Так и воевал до того дня, когда пришлось со всей армией отойти по наплавному мосту на Северную сторону. Там приписали Николку к одной из батарей, что стояла в сплошной линии обороны неподалеку от каменного Михайловского бастиона. Затем, уже в начале пятьдесят шестого года, по велению начальства (Николка и не ведал, какого) отправили его в Николаев, в резервную роту, а оттуда вскоре отвезли в Петербург и определили в школу кантонистов при морском гвардейском экипаже. При этом выдали в награду неслыханную сумму – сто рублей серебром. Половину он за годы учебы потратил на столичные забавы и угощения товарищей, а другую половину (хватило ума!) сберег до взрослых лет, что потом очень пригодилось.
В начале школьной жизни случилось событие, которое сперва изрядно напугало кантониста Ященко. Начальник школы вдруг истребовал у него медаль "За храбрость", которую еще на бастионе вручил Николке сам Павел Степанович. Было от чего пустить слезу! Но скоро выяснилось, что медаль взяли в инспекторский департамент для обмена на знак отличия военного ордена Святого Георгия, который пожалован был юному артиллеристу Высочайшим повелением. Георгиевский крест вручили кантонисту Ященко перед строем всего экипажа, после чего началась у него жизнь вовсе даже неплохая.
Конечно, строгости в кантонистской школе были немалые, но Николка к военным порядкам был приучен, иных он и не знал. А на шалости юного героя Обороны начальство смотрело снисходительно: не драть же георгиевского кавалера за каждую мелкую выходку. Тем более что учился он примерно, потому как был "головастый".
После школы зачислили Николая Ященко во вторую роту того же гвардейского экипажа и началась его действительная матросская служба. Только служба эта была ему не по душе. Караулы да парадные выезды на шлюпках со всякими высокими чинами. Иногда приходилось видеть и самого государя. А вот моря видеть почти не приходилось. А мечталось ведь, что будет, как батя, на большом корабле. И как только подвернулся случай, напросился Николай в плавание.
По-прежнему числясь в гвардейском экипаже, был он определен волонтером в команду учебного корабля "Орел", которым командовал (вот еще одна удача!) участник Обороны капитан первого ранга Федор Степанович Корн.
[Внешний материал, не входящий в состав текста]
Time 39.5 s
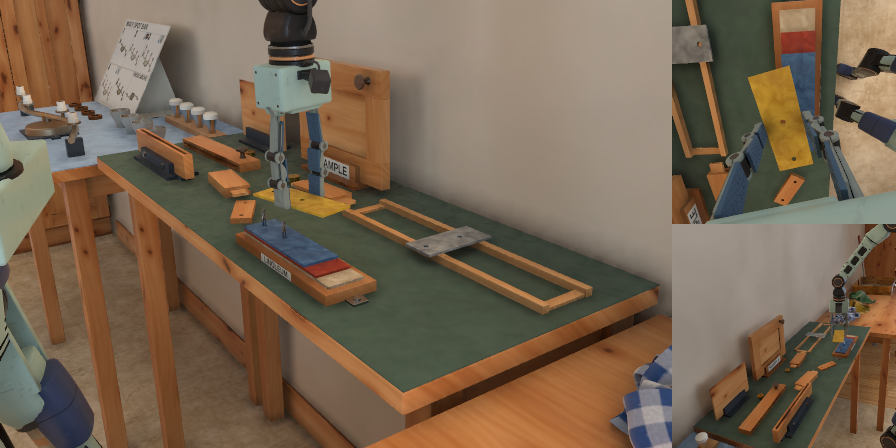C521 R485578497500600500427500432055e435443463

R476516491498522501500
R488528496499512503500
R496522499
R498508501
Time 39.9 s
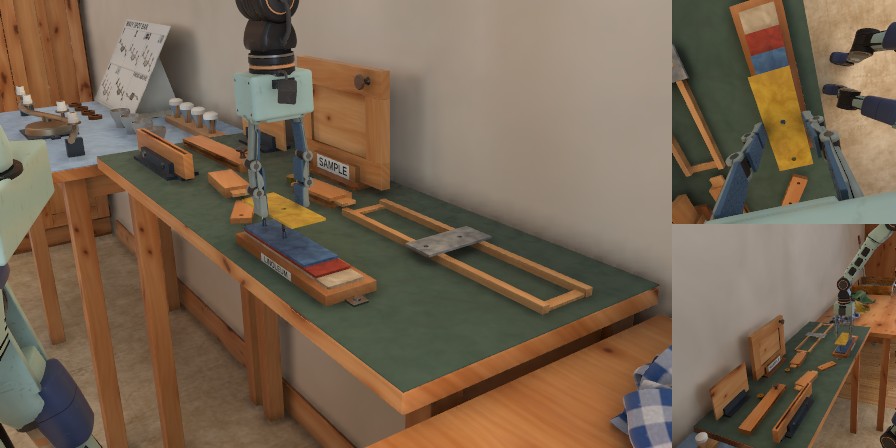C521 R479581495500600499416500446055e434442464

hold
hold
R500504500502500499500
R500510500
Он помнил маленького Маркелыча и принял его с теплотою необыкновенной. Николай, однако, ни знакомством с капитаном, ни георгиевским крестом не кичился, постигал парусную науку по всей форме. То, что в школе учили по словам наставников да по моделям, теперь узнавал на деле.
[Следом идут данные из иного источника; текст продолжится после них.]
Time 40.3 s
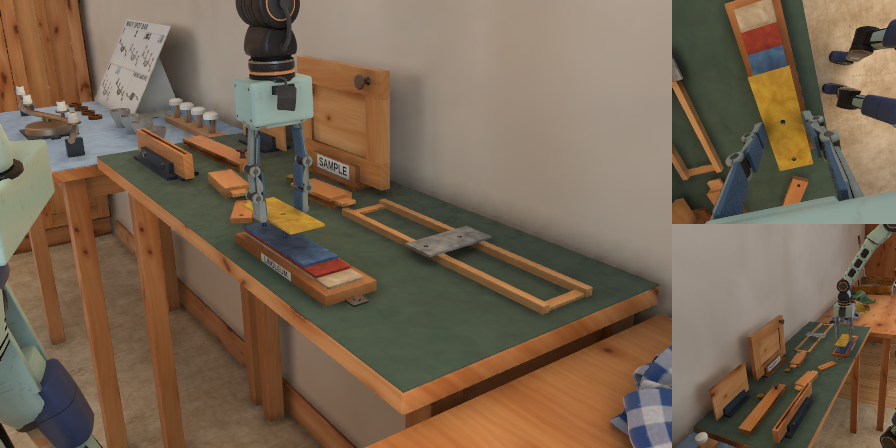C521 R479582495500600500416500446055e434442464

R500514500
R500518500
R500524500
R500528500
Старый восьмидесятичетырехпушечный "Орел" ходил с гардемаринами в Ревель, в Гельсингфорс и даже за границу – в Данию. Несколько раз попадал в нешуточные штормы, однажды чуть не перевернулся при шквале из-за недостаточного балласта. Такое запоминается навсегда.
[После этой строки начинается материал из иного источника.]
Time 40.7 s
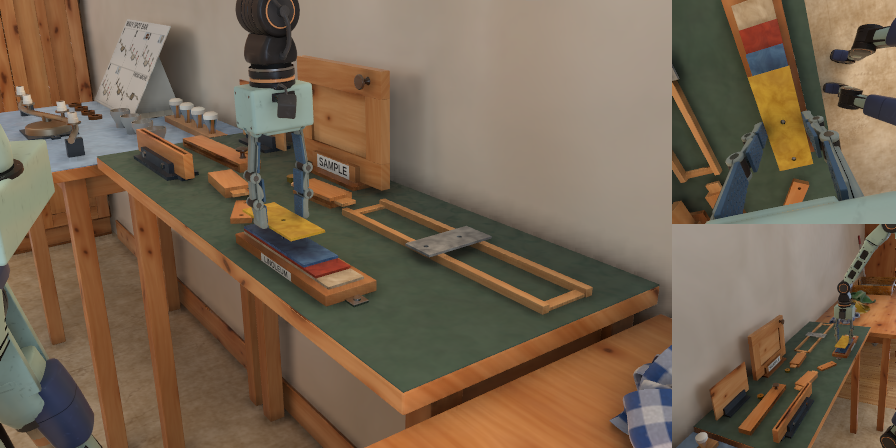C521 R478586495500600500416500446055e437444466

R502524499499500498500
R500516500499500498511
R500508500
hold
Молодые офицеры – те, что рады были всяким новшествам и освобождению крестьян, – к любознательному грамотному матросу с Георгием на форменной рубахе относились по-дружески. Случалось, объясняли иногда кое-какие премудрости штурманской науки, давали подержать секстан и заглянуть в карты. Все удерживал в памяти Николай, будто знал – пригодится...
Не все офицеры, однако, были добры. Некоторые, особенно из старых, чуть чего – по зубам, хотя капитан Корн и не одобрял этих обычаев. Особо зверствовал старший офицер, капитан-лейтенант Гладов. Однажды по его приказу за мелкий просчет на учениях наказали марсового матроса Фому Ласточкина. Дали на баке пятьдесят линьков. Николай как увидал на его спине багровые рубцы и подтеки, так словно что-то обломилось в душе. Нет, ему и раньше приходилось видеть, как бьют, не дома у маменьки рос, но сейчас, под снежно-белыми парусами, под ясным небом с вольными чайками показалось это немыслимо диким. Необъяснимым... И вернувшись в гвардейский экипаж, стал матрос второй статьи Ященко думать об отставке.
А что! Сроки позволяли. Царская служба на флоте – она, конечно двадцать лет, да ведь при осаде и пока был на Северной, месяц шел за год – по Высочайшему указу императора Николая Павловича. И теперь, если посчитать, выходило, что в самый раз.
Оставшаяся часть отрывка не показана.